On March 23, 2001, Kelliher had an e-mail chat with Michael J. Riith,
Southern's chief lobbyist. Riith casually suggested that the power company
would look favorably on a move by the Bush administration to "exclude" its
plants from compliance with this troublesome requirement. Presto! Riith's
recommendations appeared almost verbatim in Bush's National Energy Policy
Statement.
Instead of trying to maneuver this change through Congress, Riith suggested
simply imposing the plan through administrative fiat. In November 2002, EPA
director Christie Todd Whitman announced that factories, oil refineries,
and coal power plants could ask her for an exemption from the rule. Ask and
ye shall receive.
Another of Kelliher's chums is Jim Ford, the top lobbyist for the American
Petroleum Institute, the main trade association for the nation's top 200
oil and gas companies. Ford didn't beat around the bush offering
philosophical nuggets for inclusion in the Cheney energy plan. His clients
wanted immediate action. In a March 20, 2001, e-mail to Kelliher, Ford
demanded that the new administration issue two executive orders. Ford
wanted Bush to order federal agencies to curtail any new regulation or rule
that might "adversely affect the energy industry."
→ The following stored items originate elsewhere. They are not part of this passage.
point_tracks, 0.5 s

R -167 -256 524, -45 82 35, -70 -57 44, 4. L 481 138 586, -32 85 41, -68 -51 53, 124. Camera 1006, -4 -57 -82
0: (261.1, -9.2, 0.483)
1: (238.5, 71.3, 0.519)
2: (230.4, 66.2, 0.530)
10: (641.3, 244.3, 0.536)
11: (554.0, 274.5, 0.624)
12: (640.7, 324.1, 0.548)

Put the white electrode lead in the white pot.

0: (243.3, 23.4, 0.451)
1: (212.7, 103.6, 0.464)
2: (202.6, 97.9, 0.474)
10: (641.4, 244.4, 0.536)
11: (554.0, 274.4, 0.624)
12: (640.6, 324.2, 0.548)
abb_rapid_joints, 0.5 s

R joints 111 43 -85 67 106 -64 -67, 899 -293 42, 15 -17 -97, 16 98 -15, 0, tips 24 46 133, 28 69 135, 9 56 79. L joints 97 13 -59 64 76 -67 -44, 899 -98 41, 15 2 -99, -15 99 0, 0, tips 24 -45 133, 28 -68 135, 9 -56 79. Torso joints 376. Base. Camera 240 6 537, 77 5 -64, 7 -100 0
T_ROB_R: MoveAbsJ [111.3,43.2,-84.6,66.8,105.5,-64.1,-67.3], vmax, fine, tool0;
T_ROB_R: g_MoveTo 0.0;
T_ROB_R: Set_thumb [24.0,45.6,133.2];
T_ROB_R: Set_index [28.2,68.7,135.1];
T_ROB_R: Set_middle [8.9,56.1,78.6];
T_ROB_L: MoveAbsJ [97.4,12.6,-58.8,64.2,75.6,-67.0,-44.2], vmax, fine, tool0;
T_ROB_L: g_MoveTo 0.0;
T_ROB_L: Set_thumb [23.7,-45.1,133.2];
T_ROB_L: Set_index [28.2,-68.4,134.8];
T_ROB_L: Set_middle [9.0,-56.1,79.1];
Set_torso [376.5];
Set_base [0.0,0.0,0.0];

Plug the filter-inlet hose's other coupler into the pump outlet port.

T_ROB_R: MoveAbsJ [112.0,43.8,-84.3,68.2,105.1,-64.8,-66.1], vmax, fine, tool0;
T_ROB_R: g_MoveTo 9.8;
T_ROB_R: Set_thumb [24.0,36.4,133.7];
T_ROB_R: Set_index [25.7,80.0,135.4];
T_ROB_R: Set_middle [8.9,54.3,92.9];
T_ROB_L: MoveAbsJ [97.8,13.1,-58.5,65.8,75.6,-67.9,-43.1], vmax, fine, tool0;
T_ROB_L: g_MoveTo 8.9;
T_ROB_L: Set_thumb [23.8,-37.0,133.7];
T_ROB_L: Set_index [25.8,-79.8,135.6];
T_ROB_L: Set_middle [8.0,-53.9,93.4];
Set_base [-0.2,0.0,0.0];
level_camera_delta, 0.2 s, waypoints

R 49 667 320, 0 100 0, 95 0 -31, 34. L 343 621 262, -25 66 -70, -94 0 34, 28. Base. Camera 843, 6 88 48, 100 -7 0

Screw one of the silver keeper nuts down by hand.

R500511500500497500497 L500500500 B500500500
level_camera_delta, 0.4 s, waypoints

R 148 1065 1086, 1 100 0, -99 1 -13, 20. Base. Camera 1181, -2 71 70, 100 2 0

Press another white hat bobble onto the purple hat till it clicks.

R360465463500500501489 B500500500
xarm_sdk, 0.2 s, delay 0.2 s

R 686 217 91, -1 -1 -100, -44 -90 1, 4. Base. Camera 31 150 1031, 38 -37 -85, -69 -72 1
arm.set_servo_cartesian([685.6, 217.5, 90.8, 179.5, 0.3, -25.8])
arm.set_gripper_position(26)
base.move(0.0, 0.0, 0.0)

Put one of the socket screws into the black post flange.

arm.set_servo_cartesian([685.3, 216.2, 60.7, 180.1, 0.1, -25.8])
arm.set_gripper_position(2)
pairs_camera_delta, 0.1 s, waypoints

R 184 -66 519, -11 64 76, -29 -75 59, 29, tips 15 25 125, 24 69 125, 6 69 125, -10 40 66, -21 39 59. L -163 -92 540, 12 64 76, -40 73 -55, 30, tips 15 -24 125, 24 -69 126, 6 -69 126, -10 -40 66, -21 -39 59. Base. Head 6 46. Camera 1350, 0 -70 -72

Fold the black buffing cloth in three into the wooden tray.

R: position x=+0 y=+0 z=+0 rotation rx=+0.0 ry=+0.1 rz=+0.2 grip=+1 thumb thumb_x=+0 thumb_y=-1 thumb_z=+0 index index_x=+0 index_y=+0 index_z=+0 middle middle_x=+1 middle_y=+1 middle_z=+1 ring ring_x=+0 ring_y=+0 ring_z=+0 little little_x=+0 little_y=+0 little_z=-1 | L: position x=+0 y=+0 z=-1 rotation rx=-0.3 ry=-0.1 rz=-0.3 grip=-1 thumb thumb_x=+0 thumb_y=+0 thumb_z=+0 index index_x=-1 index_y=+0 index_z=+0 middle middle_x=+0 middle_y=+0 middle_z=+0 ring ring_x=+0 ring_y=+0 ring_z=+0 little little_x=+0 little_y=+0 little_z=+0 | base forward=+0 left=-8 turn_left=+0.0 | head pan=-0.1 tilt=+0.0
The breathtaking sweep of this request didn't give the Bushies much pause.
The substance of it was incorporated in an Executive Order on May 18, 2001.
Ford's second request was that Bush deploy "a strike force" of pro-drilling
bureaucrats to intimidate Forest Service and BLM land managers into
approving pending applications for oil and gas drilling on public lands.
Bush, at Kelliher's urging, leapt at the chance to implement this request,
signing another executive order creating a task force to "expedite" and
"accelerate" oil drilling activities on national forest lands.
Here's another example of Kelliher at work. On March 18, 2001, he sent an
e-mail to the natural gas industry's top lobbyist, Dana Contratto, head of
the energy group at the big DC law firm Crowell & Moring. Kelliher asked
Contratto to imagine that he was Mussolini and could impose any new plan he
desired.
"If you were a King, or Il Duce, what would you include in a national
policy, especially with respect to national gas issues?" Kelliher wrote.
"Should I look at any of the gas pipeline provisions in the House EPAct
bill that were dropped in conference? I am just looking for your immediate
thoughts, please do not put a lot of time into this. I am working up the
policy elements, and am less confident of my judgment on gas pipeline
issues than other areas and thought I would pick your brain. With respect
to the Alaska Natural Gas Transportation Act of 1976, I am operating on a
suspicion that law would have to be substantially amended to serve as a
basis for licensing an Alaskan gas pipeline. Do you agree?"
Contratto rose to the challenge and pondered rapidly what Il Duce would do.
He told Kelliher that the key was "to expedite pipeline permitting." The
easiest way to do this was to get more pipeline-friendly commissioners on
the Federal Energy Regulatory Agency, or FERC. Contratto's first goal
magically materialized in the energy task force's recommendations, which
called for speeding up the approval of pipeline permits regardless of
safety or environmental consequences. Then to seal the deal Bush recently
nominated Kelliher to fill one of two recent vacancies on the FERC board.
His nomination must be approved by the Senate, which has shown little sign
of impeding this final fulfillment of the energy cartel's dream season.